Berkurangnya data tingkat pengangguran terbuka (TPT) ini, tercermin dari angka penduduk yang bekerja dan jumlah angkatan kerja yang dipublish BPS tahun ini. Jumlah angkatan kerja di Kabupaten Hulu Sungai Utara dalam tiga tahun terakhir menurun.

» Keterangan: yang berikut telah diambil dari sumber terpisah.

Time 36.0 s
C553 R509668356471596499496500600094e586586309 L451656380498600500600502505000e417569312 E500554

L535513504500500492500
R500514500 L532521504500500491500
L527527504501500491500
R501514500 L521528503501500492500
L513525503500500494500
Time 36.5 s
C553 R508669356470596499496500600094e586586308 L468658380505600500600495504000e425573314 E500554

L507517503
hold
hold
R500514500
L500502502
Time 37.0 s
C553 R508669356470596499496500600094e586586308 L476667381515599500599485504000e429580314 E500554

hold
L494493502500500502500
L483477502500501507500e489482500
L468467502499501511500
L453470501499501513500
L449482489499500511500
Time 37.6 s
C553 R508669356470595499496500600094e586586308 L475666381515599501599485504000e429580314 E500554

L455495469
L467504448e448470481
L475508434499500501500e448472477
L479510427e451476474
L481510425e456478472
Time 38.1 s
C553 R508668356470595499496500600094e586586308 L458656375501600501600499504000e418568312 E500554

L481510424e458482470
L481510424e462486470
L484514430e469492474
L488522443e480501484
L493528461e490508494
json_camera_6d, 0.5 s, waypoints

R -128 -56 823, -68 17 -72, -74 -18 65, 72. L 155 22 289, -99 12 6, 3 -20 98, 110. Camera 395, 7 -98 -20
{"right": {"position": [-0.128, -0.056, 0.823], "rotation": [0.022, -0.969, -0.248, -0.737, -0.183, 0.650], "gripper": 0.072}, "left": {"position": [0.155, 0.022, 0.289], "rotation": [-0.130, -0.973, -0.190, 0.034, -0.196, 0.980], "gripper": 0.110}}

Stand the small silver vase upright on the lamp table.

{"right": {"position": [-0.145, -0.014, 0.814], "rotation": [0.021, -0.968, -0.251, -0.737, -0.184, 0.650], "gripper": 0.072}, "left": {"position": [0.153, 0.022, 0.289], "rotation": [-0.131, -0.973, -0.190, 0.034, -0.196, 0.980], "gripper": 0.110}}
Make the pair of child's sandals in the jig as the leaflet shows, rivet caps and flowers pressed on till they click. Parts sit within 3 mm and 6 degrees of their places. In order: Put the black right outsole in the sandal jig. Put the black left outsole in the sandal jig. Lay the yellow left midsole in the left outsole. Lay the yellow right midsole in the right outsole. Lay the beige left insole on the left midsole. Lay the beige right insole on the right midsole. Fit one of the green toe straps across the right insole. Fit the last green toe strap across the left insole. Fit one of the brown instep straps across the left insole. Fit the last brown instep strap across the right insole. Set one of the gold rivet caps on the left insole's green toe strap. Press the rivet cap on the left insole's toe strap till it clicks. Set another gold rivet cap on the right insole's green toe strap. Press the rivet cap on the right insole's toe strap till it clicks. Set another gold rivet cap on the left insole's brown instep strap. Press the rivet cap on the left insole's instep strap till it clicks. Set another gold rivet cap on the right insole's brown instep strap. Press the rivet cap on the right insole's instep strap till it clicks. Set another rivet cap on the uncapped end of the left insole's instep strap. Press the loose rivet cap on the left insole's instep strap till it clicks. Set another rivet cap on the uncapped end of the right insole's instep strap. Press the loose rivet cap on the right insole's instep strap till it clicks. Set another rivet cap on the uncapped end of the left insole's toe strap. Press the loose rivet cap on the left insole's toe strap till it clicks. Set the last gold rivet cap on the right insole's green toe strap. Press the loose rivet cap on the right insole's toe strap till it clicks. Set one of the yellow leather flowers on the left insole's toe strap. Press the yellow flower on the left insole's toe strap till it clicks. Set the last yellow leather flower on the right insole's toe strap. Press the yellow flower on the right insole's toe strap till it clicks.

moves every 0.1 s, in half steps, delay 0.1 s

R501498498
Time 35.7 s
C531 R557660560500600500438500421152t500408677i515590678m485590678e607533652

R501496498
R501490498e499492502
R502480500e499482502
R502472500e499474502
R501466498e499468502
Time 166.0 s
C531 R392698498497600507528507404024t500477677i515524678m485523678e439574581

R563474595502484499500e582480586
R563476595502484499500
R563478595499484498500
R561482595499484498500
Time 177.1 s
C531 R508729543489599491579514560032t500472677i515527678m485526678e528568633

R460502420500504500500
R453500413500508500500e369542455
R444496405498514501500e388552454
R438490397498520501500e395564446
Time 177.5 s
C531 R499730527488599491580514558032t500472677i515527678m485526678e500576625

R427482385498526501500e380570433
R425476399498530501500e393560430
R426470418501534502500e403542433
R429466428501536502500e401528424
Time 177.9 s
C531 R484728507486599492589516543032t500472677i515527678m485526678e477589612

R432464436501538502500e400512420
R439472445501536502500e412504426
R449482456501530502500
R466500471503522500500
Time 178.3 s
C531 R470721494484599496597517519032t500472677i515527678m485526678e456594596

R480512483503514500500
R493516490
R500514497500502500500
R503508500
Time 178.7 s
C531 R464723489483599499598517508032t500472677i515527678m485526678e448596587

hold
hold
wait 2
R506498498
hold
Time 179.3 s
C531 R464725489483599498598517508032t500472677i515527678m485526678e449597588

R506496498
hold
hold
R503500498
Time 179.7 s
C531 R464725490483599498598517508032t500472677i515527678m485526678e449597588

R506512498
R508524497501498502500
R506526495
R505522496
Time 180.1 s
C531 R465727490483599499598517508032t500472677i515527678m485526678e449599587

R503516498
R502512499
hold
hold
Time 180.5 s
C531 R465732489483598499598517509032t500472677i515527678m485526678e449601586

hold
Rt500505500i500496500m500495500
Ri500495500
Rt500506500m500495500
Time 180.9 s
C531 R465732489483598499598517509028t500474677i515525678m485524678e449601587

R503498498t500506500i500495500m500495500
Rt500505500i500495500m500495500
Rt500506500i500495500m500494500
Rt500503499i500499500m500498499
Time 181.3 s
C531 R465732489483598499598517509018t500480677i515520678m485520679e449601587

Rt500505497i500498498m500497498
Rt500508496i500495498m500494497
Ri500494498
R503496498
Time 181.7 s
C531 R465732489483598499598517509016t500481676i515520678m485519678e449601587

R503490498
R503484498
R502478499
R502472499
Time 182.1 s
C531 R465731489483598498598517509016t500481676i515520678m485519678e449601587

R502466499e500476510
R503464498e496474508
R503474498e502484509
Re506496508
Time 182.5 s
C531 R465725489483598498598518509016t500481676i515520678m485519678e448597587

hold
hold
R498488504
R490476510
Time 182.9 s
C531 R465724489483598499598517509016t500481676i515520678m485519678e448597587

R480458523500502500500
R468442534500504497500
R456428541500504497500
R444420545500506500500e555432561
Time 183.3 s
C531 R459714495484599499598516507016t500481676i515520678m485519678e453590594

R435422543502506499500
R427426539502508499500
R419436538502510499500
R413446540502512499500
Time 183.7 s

Secara historis, tahun 2022 tercatat 122,7 ribu pekerja, pada 2023 kemudian meningkat menjadi 130,26 ribu pekerja dan untuk 2024 tercatat sebanyak 129,18 ribu pekerja.
Sedangkan untuk jumlah penduduk yang bekerja, Jumlah pekerja di Kabupaten Hulu Sungai Utara dalam tiga tahun terakhir menurun. Secara historis, tahun 2022 tercatat 117,01 ribu pekerja, pada 2023 kemudian meningkat menjadi 125,24 ribu pekerja dan untuk 2024 tercatat sebanyak 124,37 ribu pekerja.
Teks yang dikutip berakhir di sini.